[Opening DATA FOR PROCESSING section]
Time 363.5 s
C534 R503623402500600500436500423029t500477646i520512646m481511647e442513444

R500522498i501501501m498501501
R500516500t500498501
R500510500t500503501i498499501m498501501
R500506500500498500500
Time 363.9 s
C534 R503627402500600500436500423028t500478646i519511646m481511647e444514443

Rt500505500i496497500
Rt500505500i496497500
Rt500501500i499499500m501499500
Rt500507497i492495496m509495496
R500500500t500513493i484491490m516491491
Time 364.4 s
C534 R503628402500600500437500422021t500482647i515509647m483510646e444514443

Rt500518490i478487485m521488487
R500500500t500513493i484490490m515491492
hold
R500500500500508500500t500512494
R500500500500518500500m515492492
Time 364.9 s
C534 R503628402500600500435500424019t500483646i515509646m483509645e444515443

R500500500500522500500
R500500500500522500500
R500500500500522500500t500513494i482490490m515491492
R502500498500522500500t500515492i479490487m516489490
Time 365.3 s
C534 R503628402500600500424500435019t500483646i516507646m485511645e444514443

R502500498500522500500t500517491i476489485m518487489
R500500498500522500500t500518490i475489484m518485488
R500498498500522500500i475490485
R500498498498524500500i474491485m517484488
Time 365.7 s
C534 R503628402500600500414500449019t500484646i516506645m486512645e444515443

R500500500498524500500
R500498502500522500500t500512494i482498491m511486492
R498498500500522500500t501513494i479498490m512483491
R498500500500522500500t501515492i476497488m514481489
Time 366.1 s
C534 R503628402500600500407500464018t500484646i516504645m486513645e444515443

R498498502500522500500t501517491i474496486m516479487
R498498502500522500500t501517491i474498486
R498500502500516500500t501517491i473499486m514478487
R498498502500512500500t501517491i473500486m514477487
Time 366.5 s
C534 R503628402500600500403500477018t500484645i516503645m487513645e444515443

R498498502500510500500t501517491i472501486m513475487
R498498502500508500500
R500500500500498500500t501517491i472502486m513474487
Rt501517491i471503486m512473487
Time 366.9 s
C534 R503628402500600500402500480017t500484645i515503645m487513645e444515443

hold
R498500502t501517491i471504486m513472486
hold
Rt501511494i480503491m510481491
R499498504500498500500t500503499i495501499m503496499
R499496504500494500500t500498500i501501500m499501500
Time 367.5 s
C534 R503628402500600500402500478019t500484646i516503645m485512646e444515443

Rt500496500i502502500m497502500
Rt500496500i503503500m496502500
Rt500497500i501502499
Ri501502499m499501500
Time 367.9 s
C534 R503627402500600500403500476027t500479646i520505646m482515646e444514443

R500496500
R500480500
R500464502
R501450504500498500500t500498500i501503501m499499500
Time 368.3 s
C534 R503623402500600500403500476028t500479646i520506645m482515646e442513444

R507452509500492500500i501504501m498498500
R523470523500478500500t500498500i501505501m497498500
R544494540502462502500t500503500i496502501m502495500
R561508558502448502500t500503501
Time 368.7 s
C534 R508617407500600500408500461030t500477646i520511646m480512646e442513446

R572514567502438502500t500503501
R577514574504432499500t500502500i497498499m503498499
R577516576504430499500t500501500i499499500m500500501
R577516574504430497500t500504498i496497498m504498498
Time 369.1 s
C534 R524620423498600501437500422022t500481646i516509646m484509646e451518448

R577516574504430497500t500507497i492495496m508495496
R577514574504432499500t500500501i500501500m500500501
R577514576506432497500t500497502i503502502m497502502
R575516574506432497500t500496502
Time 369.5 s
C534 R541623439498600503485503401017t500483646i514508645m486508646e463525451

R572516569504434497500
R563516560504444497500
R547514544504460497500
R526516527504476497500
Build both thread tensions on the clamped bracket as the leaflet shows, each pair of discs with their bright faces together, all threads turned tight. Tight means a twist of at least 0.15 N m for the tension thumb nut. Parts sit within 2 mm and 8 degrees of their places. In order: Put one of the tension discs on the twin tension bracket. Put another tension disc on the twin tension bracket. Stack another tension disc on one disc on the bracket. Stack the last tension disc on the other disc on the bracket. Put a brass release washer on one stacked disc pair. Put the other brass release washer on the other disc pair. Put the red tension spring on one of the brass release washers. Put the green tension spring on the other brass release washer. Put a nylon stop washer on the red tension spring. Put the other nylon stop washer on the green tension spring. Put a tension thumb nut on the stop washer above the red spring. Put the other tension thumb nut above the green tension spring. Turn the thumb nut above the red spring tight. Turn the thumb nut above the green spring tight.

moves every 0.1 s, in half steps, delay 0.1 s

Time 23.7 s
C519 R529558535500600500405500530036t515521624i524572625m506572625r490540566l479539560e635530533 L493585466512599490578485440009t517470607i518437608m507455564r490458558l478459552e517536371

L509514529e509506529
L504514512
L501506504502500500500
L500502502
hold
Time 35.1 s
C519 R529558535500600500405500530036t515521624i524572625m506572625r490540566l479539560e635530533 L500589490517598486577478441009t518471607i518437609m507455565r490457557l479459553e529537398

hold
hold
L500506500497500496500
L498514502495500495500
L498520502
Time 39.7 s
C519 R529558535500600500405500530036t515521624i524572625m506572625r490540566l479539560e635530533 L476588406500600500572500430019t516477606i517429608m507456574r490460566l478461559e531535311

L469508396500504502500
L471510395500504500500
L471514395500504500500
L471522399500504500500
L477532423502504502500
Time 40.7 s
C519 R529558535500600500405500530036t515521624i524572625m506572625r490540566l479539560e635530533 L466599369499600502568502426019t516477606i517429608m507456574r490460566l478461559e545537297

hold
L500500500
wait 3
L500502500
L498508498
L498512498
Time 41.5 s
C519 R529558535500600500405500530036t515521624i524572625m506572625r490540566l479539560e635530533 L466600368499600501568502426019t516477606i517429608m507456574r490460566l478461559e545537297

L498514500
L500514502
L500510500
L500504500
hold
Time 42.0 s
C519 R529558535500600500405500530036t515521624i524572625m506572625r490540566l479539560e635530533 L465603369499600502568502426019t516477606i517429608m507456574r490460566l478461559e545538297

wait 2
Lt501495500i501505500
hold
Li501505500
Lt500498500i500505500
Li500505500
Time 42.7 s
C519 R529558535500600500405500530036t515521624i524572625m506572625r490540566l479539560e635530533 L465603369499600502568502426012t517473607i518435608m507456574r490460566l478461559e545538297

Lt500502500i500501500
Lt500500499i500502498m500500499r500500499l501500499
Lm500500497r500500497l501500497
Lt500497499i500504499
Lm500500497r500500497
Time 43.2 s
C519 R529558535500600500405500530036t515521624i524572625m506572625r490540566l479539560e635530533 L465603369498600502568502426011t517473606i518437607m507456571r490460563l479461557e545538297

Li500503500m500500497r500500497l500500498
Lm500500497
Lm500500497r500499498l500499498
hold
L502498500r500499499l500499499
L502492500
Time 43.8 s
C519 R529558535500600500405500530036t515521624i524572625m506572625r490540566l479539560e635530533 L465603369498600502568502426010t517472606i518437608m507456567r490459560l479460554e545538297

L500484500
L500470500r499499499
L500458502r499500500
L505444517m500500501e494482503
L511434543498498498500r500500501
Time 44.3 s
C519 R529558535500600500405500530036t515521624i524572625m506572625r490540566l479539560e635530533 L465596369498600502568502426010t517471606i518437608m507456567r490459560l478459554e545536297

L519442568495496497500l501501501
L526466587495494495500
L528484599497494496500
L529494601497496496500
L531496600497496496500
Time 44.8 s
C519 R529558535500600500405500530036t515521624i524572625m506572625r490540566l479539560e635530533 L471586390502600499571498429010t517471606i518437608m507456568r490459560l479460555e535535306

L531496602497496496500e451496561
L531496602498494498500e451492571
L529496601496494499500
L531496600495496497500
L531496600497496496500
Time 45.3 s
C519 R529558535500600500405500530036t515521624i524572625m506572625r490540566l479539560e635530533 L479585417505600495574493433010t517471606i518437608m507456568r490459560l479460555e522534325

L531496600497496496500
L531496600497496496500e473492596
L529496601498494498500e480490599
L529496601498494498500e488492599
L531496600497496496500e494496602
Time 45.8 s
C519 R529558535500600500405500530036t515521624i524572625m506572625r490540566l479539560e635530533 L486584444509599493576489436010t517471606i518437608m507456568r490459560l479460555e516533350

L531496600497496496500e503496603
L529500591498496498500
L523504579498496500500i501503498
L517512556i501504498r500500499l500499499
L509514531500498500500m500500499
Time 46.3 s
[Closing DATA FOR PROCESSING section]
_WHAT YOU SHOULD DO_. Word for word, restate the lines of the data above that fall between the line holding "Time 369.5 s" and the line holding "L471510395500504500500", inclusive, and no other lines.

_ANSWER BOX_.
Time 369.5 s
C534 R541623439498600503485503401017t500483646i514508645m486508646e463525451

R572516569504434497500
R563516560504444497500
R547514544504460497500
R526516527504476497500
Build both thread tensions on the clamped bracket as the leaflet shows, each pair of discs with their bright faces together, all threads turned tight. Tight means a twist of at least 0.15 N m for the tension thumb nut. Parts sit within 2 mm and 8 degrees of their places. In order: Put one of the tension discs on the twin tension bracket. Put another tension disc on the twin tension bracket. Stack another tension disc on one disc on the bracket. Stack the last tension disc on the other disc on the bracket. Put a brass release washer on one stacked disc pair. Put the other brass release washer on the other disc pair. Put the red tension spring on one of the brass release washers. Put the green tension spring on the other brass release washer. Put a nylon stop washer on the red tension spring. Put the other nylon stop washer on the green tension spring. Put a tension thumb nut on the stop washer above the red spring. Put the other tension thumb nut above the green tension spring. Turn the thumb nut above the red spring tight. Turn the thumb nut above the green spring tight.

moves every 0.1 s, in half steps, delay 0.1 s

Time 23.7 s
C519 R529558535500600500405500530036t515521624i524572625m506572625r490540566l479539560e635530533 L493585466512599490578485440009t517470607i518437608m507455564r490458558l478459552e517536371

L509514529e509506529
L504514512
L501506504502500500500
L500502502
hold
Time 35.1 s
C519 R529558535500600500405500530036t515521624i524572625m506572625r490540566l479539560e635530533 L500589490517598486577478441009t518471607i518437609m507455565r490457557l479459553e529537398

hold
hold
L500506500497500496500
L498514502495500495500
L498520502
Time 39.7 s
C519 R529558535500600500405500530036t515521624i524572625m506572625r490540566l479539560e635530533 L476588406500600500572500430019t516477606i517429608m507456574r490460566l478461559e531535311

L469508396500504502500
L471510395500504500500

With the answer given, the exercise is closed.